Andy Gracie has submitted for our consideration a similar situation of the microcosmic world per se using almost the same elements − fish and plant, but this time there is also a computer-controlled robot. In his work Fish, Plant, Rack Gracie endeavours to decide whether the fish is capable of controlling the robot that feeds and waters the plant and whether the plant is capable of communicating its wishes to the fish. Unlike Ken and Amy, who deal with the nutrient economy, the work of Andy Gracie deals with nutrient communication.

The photographs of Jasenko Rasol also deal with food. They are of the winter gardens that came spontaneously into being on patches of urban waste land. The interest in this “non-urban” behaviour woven into the tissue of the city tells both of the economy and of human needs.
The documentary film of Valentin Thurn deals with food in an activist way. In his interesting production the German director studies the statistics of wasted food, particularly as related to the big supermarkets, and puts forward a suggestion − that we should eat waste.

Apart from food, the artists have in very different way become engaged with alternative forms of energy. mischler’traxler have turned our enjoyment in that aromatic but from every other point of view fairly useless beverage, coffee, in its contemporary version, Nespresso, into a generator. In experimental computer poetry, Ines Krasić and Ivan Nikolić Lesh have harnessed lemons.
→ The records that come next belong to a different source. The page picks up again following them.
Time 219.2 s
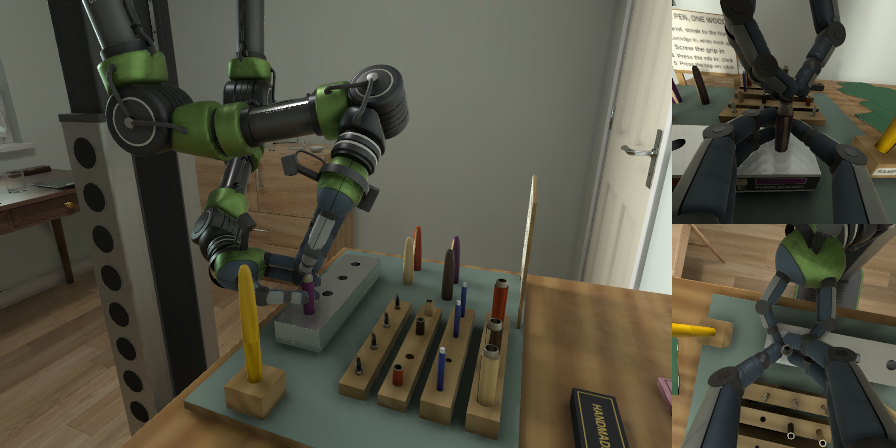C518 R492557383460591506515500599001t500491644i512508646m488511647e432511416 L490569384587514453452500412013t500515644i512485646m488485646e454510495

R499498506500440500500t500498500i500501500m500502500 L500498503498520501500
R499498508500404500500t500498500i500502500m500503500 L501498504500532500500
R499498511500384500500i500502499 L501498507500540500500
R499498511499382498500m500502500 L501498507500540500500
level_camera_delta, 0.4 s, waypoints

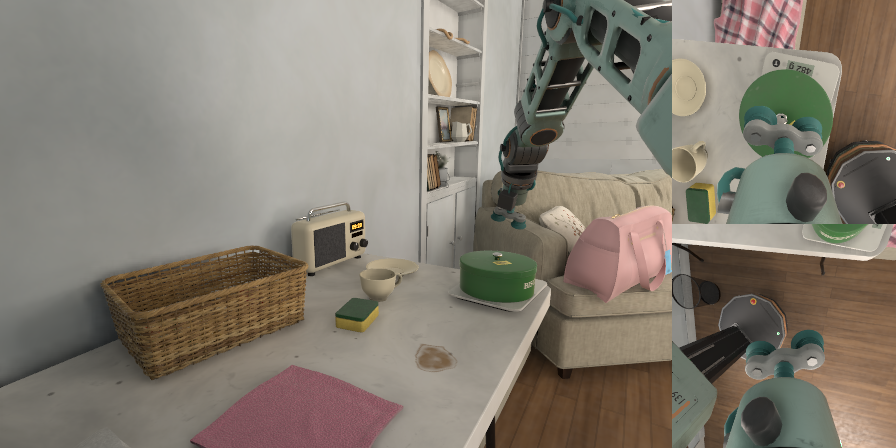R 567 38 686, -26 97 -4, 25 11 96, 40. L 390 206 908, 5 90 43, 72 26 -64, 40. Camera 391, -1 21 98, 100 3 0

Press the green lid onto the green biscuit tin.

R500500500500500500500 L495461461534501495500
Dubravko Kuhta Tesla enables people to turn footwork into electricity.

One of the themes presented is the transformation of one form of energy into another. In their performance, Bojan Gagić and Miodrag Gladović transform light into sound energy. By contrast, the Evelina Domnitch and Dmitry Gelfand team carries out chemical processes in which at certain temperatures and with certain combinations of gases sound waves can be turned directly into light. This magical work brings us up close to certain phenomena in space, such as sunlight, for example. Tao G. Vrhovec Sambolec tautologically turns wind into wind, creating in an indoor space a totally artificial response to the wind outside. This is a work from a series that ultimately aims at being united into a single work recreating all the atmospheric effects of outdoor space in the interior.
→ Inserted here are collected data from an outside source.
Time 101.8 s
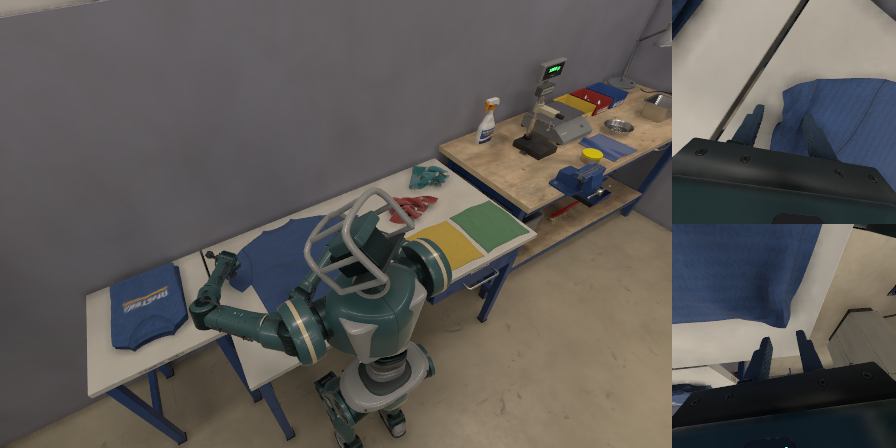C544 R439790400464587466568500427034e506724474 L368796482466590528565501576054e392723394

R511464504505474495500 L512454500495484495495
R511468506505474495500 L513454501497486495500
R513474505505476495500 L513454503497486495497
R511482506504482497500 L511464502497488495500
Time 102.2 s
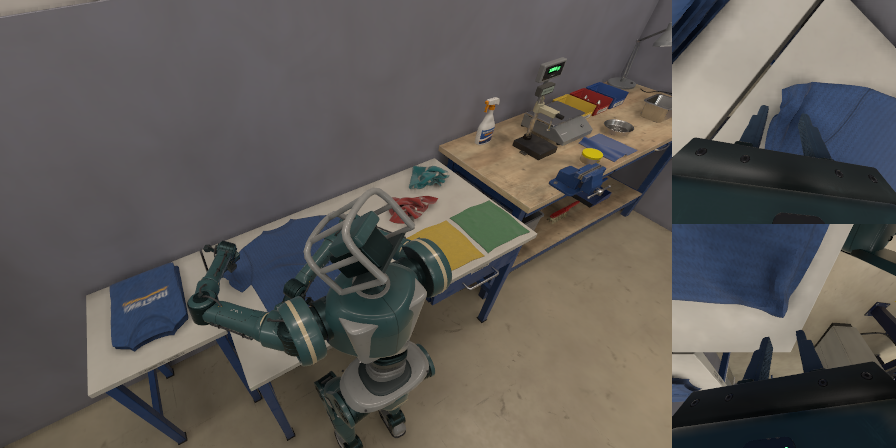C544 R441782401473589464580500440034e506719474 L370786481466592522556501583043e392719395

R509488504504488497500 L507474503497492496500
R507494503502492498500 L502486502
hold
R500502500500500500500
As part of the festival, two performances will be held, both interesting in their own individual ways. American artist Barry Schwartz will put on for us a spectacular clash with electricity. Controlling and sometimes being controlled by high voltage electricity, Schwartz presents us with a much more directly corporeal relationship with electricity than we are used to.
HeHe, a group from Paris, puts an ecological question mark against industrial production, creating at the same time wonderful urban pictures of fluorescent colours. To date they have coloured city horizons making use of the smog in the big cities, and have infiltrated into the traffic little toy cars that let off colourful smoke bombs. In the Touch Me Festival, factory smoke will be made multi-hued.
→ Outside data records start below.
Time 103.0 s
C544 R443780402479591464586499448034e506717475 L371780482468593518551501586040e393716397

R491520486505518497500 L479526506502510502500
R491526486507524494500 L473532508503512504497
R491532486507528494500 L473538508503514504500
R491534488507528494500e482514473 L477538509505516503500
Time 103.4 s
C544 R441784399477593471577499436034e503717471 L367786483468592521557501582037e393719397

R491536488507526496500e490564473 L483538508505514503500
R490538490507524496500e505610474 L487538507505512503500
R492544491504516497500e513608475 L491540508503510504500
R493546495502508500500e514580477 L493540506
The work that tries to anticipate the position of humanity in the near future needs mentioning. The project of Marija Knezić is optimistically oriented to the search for solutions to the problem. If the danger from radiation increases up to 2050, Marija anticipates a new cosmetic product − a patch that obviates all the consequences and actually restores energy. And unless a new Tesla is born who transforms the Earth into a gigantic dynamo that projects unlimited wireless electricity available anywhere in the world, we will have to deal with the topic of energy, its politics and economy, its use and abuse.